Effects of H2O2 Derived Hydroxyl Radicals Treated Fibronectin on Rat Calvarial Osteoblast.
- Author:
Sang Jin SHIN
1
;
Eung Shick KANG
;
Sung Jae KIM
Author Information
1. Department of Orthopedic Surgery, Yonsei University College of Medicine, Seoul, Korea.
- Publication Type:Original Article
- Keywords:
Osteoblast;
Fibronectin;
Hydrokyl radicals
- MeSH:
Aging;
Alkaline Phosphatase;
Animals;
Blotting, Western;
Cell Proliferation;
Collagen Type I;
Electrophoresis, Polyacrylamide Gel;
Fibronectins*;
Free Radicals;
Hydroxyl Radical;
Inflammation;
Osteoblasts*;
Osteogenesis;
Oxygen;
Rats*;
RNA, Messenger
- From:Journal of Korean Orthopaedic Research Society
1999;2(1):69-76
- CountryRepublic of Korea
- Language:Korean
-
Abstract:
Fibronectin is involved in various cellular activities such as adhesion, proliferation and migration as a substratum. Since the metabolic turnover of fibronectin is much slower than other cellular components, it may be affected by the oxygen free radicals produced in the aging process. Hydroxyl radicals are known to be generated during inflammation and aging process. The purpose of this study is to investigate the influence of fibronectin treated with hydroxyl radicals generated by the H2O2-Cu2+ systems on osteoblast.

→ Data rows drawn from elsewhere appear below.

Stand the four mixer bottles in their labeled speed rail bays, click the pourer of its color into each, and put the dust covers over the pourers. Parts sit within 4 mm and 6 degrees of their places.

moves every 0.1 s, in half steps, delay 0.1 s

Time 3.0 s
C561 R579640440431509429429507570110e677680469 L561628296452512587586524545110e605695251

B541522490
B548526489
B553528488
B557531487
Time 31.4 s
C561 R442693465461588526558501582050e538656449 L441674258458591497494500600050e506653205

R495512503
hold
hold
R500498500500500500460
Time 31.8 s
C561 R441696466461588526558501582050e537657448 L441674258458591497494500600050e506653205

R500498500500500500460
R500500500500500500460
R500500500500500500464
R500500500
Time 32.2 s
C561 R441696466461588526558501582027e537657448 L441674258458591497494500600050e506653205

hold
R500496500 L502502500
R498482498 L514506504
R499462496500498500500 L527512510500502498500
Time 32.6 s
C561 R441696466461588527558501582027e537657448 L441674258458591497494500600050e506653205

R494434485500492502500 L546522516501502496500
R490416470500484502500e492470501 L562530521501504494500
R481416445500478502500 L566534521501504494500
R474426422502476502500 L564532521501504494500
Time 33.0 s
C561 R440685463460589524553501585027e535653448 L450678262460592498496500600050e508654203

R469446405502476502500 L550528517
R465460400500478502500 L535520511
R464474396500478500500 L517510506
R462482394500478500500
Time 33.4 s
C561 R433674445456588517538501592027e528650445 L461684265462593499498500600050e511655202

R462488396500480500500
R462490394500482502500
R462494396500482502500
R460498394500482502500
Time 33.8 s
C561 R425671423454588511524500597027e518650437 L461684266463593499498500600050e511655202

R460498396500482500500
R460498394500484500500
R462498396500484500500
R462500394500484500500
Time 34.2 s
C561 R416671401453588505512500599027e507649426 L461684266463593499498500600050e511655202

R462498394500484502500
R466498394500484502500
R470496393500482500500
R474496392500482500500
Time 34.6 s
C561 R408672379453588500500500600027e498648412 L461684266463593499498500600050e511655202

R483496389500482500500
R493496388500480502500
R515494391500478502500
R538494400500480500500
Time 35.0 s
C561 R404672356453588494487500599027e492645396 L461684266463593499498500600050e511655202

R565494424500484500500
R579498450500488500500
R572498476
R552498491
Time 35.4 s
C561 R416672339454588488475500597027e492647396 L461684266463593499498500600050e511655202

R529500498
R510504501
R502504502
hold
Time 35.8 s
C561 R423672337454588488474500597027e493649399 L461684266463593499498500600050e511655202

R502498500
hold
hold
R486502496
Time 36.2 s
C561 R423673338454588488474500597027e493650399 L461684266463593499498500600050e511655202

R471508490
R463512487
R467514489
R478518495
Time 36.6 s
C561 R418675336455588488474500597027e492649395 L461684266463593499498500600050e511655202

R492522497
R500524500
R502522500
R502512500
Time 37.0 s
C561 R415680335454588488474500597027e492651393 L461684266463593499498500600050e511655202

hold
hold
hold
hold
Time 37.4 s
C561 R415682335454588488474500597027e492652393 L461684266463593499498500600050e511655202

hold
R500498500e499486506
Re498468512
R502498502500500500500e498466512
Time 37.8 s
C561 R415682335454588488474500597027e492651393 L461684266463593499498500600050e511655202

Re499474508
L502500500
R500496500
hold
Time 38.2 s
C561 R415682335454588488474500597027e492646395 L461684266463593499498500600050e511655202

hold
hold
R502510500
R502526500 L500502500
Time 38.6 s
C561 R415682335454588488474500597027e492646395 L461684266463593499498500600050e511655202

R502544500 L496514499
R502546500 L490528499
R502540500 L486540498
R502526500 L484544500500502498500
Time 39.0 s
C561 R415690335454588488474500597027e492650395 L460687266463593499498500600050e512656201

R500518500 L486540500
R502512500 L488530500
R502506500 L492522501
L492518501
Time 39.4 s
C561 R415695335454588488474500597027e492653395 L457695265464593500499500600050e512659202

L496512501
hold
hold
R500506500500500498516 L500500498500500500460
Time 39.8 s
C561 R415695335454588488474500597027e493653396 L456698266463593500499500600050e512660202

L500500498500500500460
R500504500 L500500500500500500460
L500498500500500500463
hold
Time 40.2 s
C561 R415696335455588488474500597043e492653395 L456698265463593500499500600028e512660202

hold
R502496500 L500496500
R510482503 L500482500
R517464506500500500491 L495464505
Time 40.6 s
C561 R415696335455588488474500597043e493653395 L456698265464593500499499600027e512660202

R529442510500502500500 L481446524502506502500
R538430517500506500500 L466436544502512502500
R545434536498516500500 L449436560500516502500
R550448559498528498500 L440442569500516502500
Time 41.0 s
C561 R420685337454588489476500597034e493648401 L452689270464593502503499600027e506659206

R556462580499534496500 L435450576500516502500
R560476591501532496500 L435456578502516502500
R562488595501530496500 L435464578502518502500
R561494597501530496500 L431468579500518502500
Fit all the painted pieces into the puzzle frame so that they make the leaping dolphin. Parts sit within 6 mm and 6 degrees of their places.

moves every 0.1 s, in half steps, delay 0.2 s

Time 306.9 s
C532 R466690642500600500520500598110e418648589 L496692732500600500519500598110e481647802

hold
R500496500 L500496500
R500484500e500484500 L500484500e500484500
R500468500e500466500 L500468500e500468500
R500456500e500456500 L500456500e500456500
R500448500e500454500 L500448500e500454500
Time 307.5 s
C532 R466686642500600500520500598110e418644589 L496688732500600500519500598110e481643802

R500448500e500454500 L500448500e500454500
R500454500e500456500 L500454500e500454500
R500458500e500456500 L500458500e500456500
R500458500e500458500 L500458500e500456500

The bone nodule formation, alkaline phosphatase activity, cell proliferation study and secretion of type I collagen were compared among non-coated, fibronectin-coated and hydroxyl radical treated fibronectin-coated groups. SDS-PAGE and Western blot analysis showed that fibronectin was degradated with hydroxyl radical treatment. The bone nodule formation in the fibronectin-coated group was significantly greater than that in non-coated or hydroxyl radical treated fibronectin-coated group. Alkaline phosphatase activity and cell proliferation were reduced in hydrokyl radical treated fibronectin coated group. In hydrosyl radical treated fibronectin-coated group, mRNA level of type I collagen by RT-PCR was also decreased. This study suggested that fibronectin played important roles in osteoblast activity and fibronectin damaged by the hydrokyl radicals reduced the bone formation of osteoblast through the inhibition of cell proliferation, differentiation and calcification processed.